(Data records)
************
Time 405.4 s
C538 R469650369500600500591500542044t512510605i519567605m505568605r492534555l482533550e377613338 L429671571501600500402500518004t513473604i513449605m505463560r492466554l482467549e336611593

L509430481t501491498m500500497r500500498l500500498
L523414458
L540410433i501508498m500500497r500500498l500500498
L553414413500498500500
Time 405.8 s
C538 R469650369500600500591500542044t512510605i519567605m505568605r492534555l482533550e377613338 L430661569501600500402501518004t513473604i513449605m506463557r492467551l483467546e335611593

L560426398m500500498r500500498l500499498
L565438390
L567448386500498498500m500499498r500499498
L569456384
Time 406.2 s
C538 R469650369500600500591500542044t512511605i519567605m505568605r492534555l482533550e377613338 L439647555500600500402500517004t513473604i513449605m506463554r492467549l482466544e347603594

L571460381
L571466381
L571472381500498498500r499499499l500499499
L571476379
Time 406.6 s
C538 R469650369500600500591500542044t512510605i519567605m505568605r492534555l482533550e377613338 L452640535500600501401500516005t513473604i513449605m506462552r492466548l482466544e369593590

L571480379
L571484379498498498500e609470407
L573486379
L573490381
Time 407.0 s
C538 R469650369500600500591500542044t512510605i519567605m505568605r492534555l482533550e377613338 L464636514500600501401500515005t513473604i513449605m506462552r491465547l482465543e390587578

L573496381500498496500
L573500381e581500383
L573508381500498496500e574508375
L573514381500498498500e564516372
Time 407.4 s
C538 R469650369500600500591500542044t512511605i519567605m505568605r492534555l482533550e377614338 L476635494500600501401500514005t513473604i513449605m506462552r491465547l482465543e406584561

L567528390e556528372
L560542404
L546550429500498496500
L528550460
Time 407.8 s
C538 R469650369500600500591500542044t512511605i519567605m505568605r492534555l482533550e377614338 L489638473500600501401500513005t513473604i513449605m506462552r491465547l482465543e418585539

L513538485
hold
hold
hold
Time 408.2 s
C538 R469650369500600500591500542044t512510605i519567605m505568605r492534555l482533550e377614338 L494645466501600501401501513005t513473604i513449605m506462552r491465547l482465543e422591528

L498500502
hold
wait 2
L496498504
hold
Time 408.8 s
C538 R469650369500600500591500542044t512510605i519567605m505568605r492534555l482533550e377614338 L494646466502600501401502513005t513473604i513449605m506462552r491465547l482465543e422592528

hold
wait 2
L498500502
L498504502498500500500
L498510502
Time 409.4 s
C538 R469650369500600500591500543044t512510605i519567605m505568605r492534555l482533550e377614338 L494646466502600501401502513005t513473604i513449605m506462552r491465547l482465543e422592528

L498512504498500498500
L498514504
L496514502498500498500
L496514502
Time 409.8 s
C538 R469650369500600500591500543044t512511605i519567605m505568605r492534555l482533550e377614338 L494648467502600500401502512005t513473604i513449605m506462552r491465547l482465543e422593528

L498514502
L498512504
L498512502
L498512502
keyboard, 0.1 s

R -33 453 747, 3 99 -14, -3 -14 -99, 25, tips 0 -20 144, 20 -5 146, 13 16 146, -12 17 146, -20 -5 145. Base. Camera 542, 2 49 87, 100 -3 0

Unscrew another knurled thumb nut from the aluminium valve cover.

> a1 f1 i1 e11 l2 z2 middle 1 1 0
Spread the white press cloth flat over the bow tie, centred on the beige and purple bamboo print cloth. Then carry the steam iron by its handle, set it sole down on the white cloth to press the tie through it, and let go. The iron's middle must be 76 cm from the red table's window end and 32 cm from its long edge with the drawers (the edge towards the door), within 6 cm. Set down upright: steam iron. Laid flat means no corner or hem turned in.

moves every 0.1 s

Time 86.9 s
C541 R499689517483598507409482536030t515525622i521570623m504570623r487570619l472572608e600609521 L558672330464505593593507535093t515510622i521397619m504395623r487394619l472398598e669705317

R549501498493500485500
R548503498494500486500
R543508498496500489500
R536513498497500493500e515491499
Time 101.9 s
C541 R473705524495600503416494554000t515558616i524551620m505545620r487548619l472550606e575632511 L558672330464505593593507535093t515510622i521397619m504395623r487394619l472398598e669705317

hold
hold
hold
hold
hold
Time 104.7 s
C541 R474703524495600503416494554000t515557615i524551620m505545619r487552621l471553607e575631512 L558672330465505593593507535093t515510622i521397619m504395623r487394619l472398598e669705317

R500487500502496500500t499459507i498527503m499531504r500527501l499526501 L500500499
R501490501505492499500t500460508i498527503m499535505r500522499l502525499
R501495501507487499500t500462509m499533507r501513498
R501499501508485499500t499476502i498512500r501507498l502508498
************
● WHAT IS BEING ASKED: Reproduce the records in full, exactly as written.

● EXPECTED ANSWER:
Time 405.4 s
C538 R469650369500600500591500542044t512510605i519567605m505568605r492534555l482533550e377613338 L429671571501600500402500518004t513473604i513449605m505463560r492466554l482467549e336611593

L509430481t501491498m500500497r500500498l500500498
L523414458
L540410433i501508498m500500497r500500498l500500498
L553414413500498500500
Time 405.8 s
C538 R469650369500600500591500542044t512510605i519567605m505568605r492534555l482533550e377613338 L430661569501600500402501518004t513473604i513449605m506463557r492467551l483467546e335611593

L560426398m500500498r500500498l500499498
L565438390
L567448386500498498500m500499498r500499498
L569456384
Time 406.2 s
C538 R469650369500600500591500542044t512511605i519567605m505568605r492534555l482533550e377613338 L439647555500600500402500517004t513473604i513449605m506463554r492467549l482466544e347603594

L571460381
L571466381
L571472381500498498500r499499499l500499499
L571476379
Time 406.6 s
C538 R469650369500600500591500542044t512510605i519567605m505568605r492534555l482533550e377613338 L452640535500600501401500516005t513473604i513449605m506462552r492466548l482466544e369593590

L571480379
L571484379498498498500e609470407
L573486379
L573490381
Time 407.0 s
C538 R469650369500600500591500542044t512510605i519567605m505568605r492534555l482533550e377613338 L464636514500600501401500515005t513473604i513449605m506462552r491465547l482465543e390587578

L573496381500498496500
L573500381e581500383
L573508381500498496500e574508375
L573514381500498498500e564516372
Time 407.4 s
C538 R469650369500600500591500542044t512511605i519567605m505568605r492534555l482533550e377614338 L476635494500600501401500514005t513473604i513449605m506462552r491465547l482465543e406584561

L567528390e556528372
L560542404
L546550429500498496500
L528550460
Time 407.8 s
C538 R469650369500600500591500542044t512511605i519567605m505568605r492534555l482533550e377614338 L489638473500600501401500513005t513473604i513449605m506462552r491465547l482465543e418585539

L513538485
hold
hold
hold
Time 408.2 s
C538 R469650369500600500591500542044t512510605i519567605m505568605r492534555l482533550e377614338 L494645466501600501401501513005t513473604i513449605m506462552r491465547l482465543e422591528

L498500502
hold
wait 2
L496498504
hold
Time 408.8 s
C538 R469650369500600500591500542044t512510605i519567605m505568605r492534555l482533550e377614338 L494646466502600501401502513005t513473604i513449605m506462552r491465547l482465543e422592528

hold
wait 2
L498500502
L498504502498500500500
L498510502
Time 409.4 s
C538 R469650369500600500591500543044t512510605i519567605m505568605r492534555l482533550e377614338 L494646466502600501401502513005t513473604i513449605m506462552r491465547l482465543e422592528

L498512504498500498500
L498514504
L496514502498500498500
L496514502
Time 409.8 s
C538 R469650369500600500591500543044t512511605i519567605m505568605r492534555l482533550e377614338 L494648467502600500401502512005t513473604i513449605m506462552r491465547l482465543e422593528

L498514502
L498512504
L498512502
L498512502
keyboard, 0.1 s

R -33 453 747, 3 99 -14, -3 -14 -99, 25, tips 0 -20 144, 20 -5 146, 13 16 146, -12 17 146, -20 -5 145. Base. Camera 542, 2 49 87, 100 -3 0

Unscrew another knurled thumb nut from the aluminium valve cover.

> a1 f1 i1 e11 l2 z2 middle 1 1 0
Spread the white press cloth flat over the bow tie, centred on the beige and purple bamboo print cloth. Then carry the steam iron by its handle, set it sole down on the white cloth to press the tie through it, and let go. The iron's middle must be 76 cm from the red table's window end and 32 cm from its long edge with the drawers (the edge towards the door), within 6 cm. Set down upright: steam iron. Laid flat means no corner or hem turned in.

moves every 0.1 s

Time 86.9 s
C541 R499689517483598507409482536030t515525622i521570623m504570623r487570619l472572608e600609521 L558672330464505593593507535093t515510622i521397619m504395623r487394619l472398598e669705317

R549501498493500485500
R548503498494500486500
R543508498496500489500
R536513498497500493500e515491499
Time 101.9 s
C541 R473705524495600503416494554000t515558616i524551620m505545620r487548619l472550606e575632511 L558672330464505593593507535093t515510622i521397619m504395623r487394619l472398598e669705317

hold
hold
hold
hold
hold
Time 104.7 s
C541 R474703524495600503416494554000t515557615i524551620m505545619r487552621l471553607e575631512 L558672330465505593593507535093t515510622i521397619m504395623r487394619l472398598e669705317

R500487500502496500500t499459507i498527503m499531504r500527501l499526501 L500500499
R501490501505492499500t500460508i498527503m499535505r500522499l502525499
R501495501507487499500t500462509m499533507r501513498
R501499501508485499500t499476502i498512500r501507498l502508498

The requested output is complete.